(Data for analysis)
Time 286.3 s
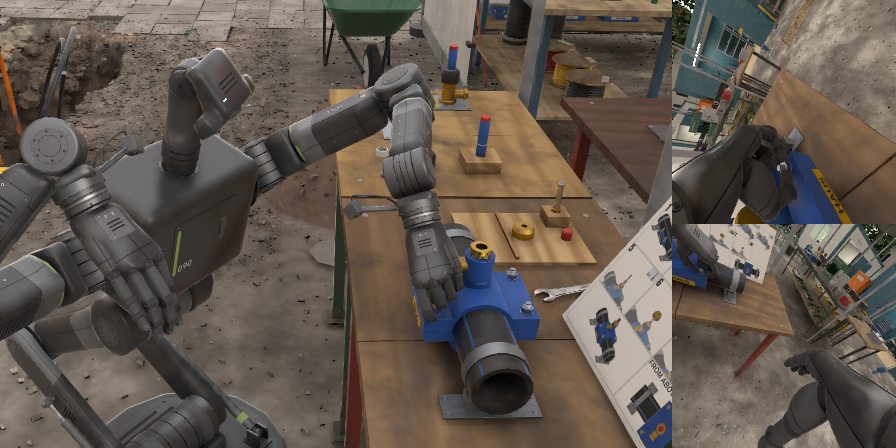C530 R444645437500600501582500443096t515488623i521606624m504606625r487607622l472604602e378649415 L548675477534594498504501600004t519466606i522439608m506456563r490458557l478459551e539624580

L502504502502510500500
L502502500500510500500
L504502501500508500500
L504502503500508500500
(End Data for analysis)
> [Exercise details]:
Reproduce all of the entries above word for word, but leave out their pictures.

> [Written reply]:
Time 286.3 s
C530 R444645437500600501582500443096t515488623i521606624m504606625r487607622l472604602e378649415 L548675477534594498504501600004t519466606i522439608m506456563r490458557l478459551e539624580

L502504502502510500500
L502502500500510500500
L504502501500508500500
L504502503500508500500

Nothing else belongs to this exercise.